Em 6 de janeiro, comentei sobre as mortes provocadas pelos deslizamentos de terra em Angra dos Reis – fruto da combinação de desrespeito às leis ambientais, descaso das autoridades e chuvas acima da média. O mês terminou com mais mortos devido aos temporais, mostrando que o país não está preparado para enfrentar as cada vez mais intensas tempestades causadas pelo aquecimento global – tema que já havia abordado na coluna de 30 de setembro do ano passado.

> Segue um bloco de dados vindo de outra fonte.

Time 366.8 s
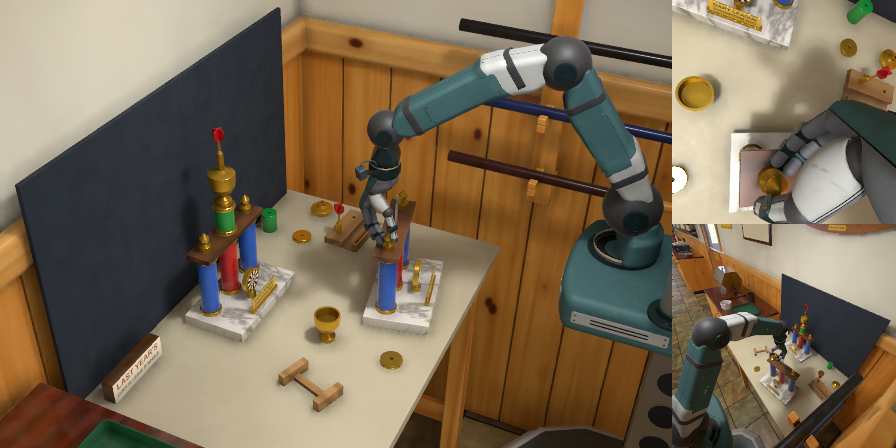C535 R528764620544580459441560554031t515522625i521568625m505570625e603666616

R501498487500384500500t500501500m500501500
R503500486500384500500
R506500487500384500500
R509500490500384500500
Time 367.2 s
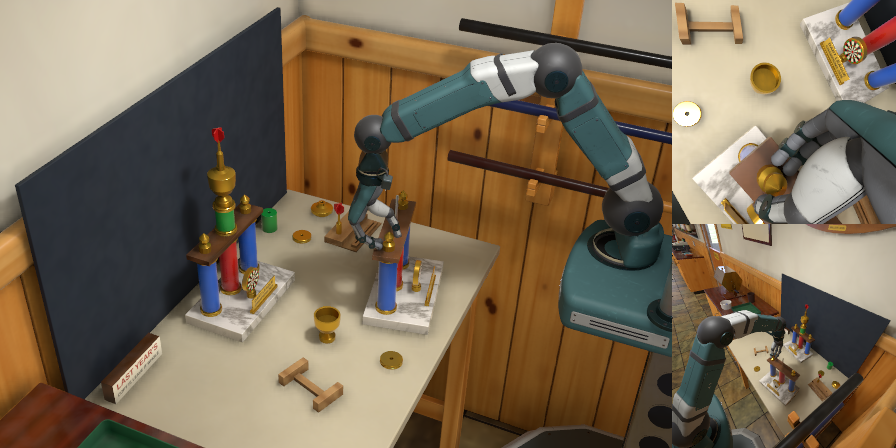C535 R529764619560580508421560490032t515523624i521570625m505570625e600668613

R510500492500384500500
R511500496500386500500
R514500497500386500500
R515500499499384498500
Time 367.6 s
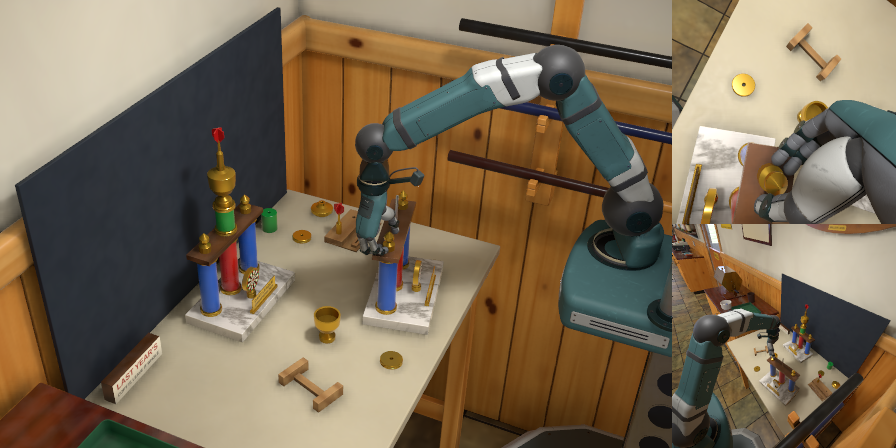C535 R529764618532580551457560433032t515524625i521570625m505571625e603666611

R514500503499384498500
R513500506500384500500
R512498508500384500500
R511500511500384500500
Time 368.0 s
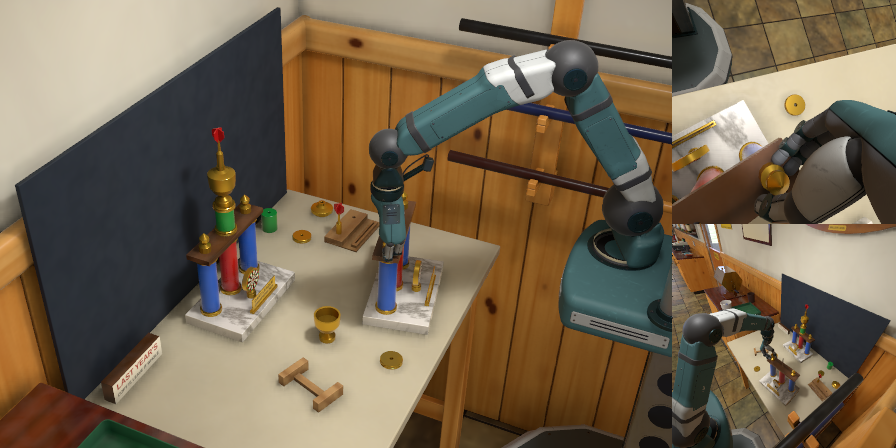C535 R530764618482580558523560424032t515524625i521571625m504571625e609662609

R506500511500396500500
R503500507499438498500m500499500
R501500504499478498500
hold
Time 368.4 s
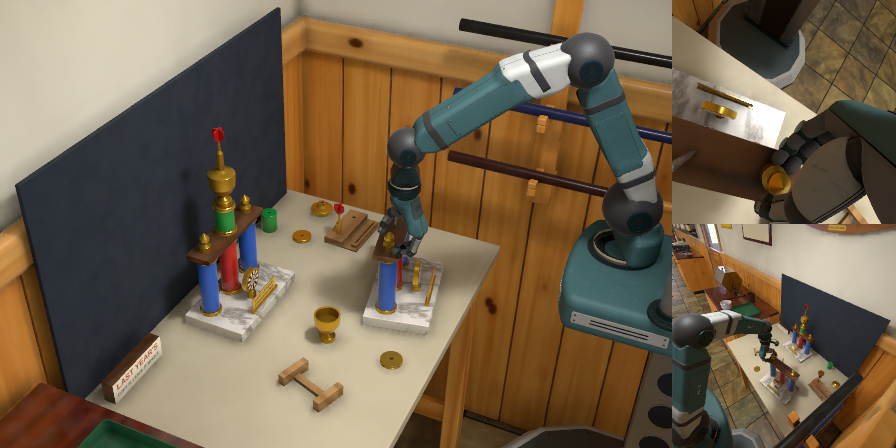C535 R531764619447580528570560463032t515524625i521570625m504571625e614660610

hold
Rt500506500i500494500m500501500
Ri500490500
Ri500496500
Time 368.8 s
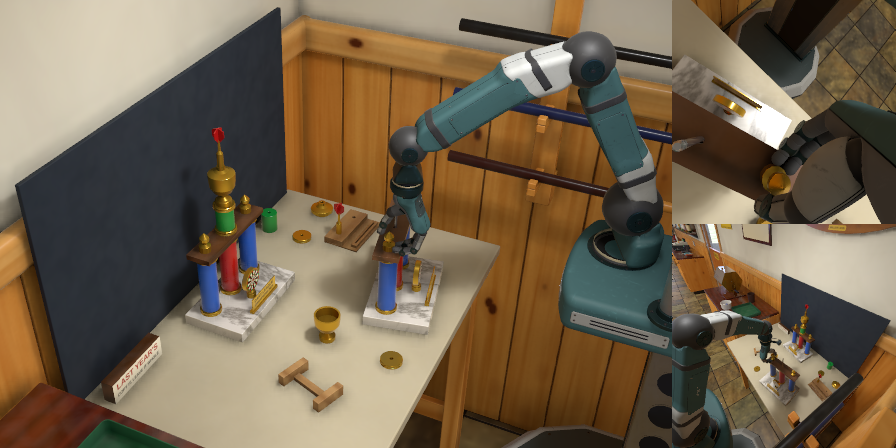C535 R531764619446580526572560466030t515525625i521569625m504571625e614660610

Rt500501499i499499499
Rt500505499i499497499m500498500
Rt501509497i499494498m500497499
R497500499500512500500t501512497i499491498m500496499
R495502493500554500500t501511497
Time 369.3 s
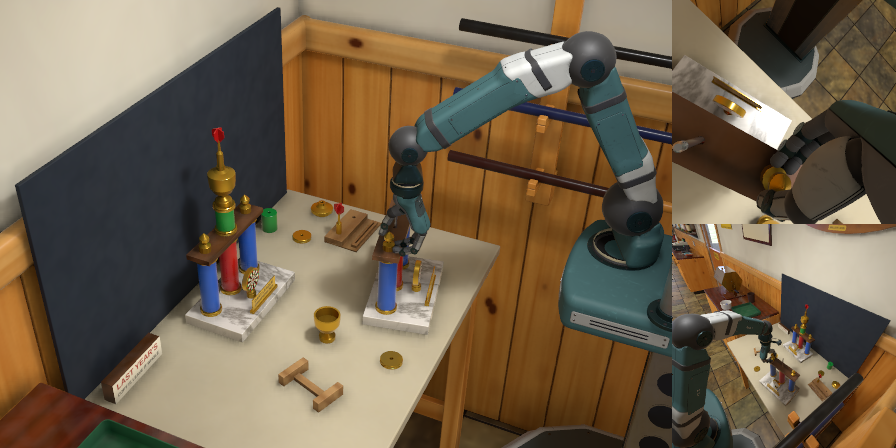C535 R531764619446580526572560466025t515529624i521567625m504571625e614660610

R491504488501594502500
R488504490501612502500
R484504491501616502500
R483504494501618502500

A manchete da Gazeta do Povo da última segunda-feira também traz um fato novo a respeito de um antigo problema: janeiro foi o mês mais violento dos últimos dois anos em Curitiba. Apesar de a segurança pública ser a maior preocupação da população há anos, nossos sucessivos governos não têm conseguido enfrentar a violência e dar tranquilidade aos cidadãos.

Nos últimos dias também viraram notícia os trotes violentos de veteranos em calouros universitários. Primeiro foi um caso aqui em Curitiba, na UFPR. Nesta semana, foi a vez de um estudante recém-admitido na Universidade Camilo Castelo Branco, no interior de São Paulo, ter sido obrigado por alunos mais velhos a ingerir álcool combustível. Esse tipo de trote, que acontece ano a ano, é uma barbárie que remonta ao período medieval e que nossa sociedade, em pleno século 21, não conseguiu superar – tema de minha coluna de 25 de fevereiro do ano passado.

Poderia ainda falar sobre a corrupção que não acaba, sobre as promessas dos políticos em ano eleitoral, sobre as deficiências do sistema de saúde, de educação e do transporte público. Mas aí eu já estaria me repetindo demais.

Em tempo: o Dia da Marmota é comemorado em 2 de fevereiro – neste ano, portanto, a festa ocorreu ontem. Espero que hoje, ao acordarmos, não estejamos presos a dilemas que se repetem no tempo.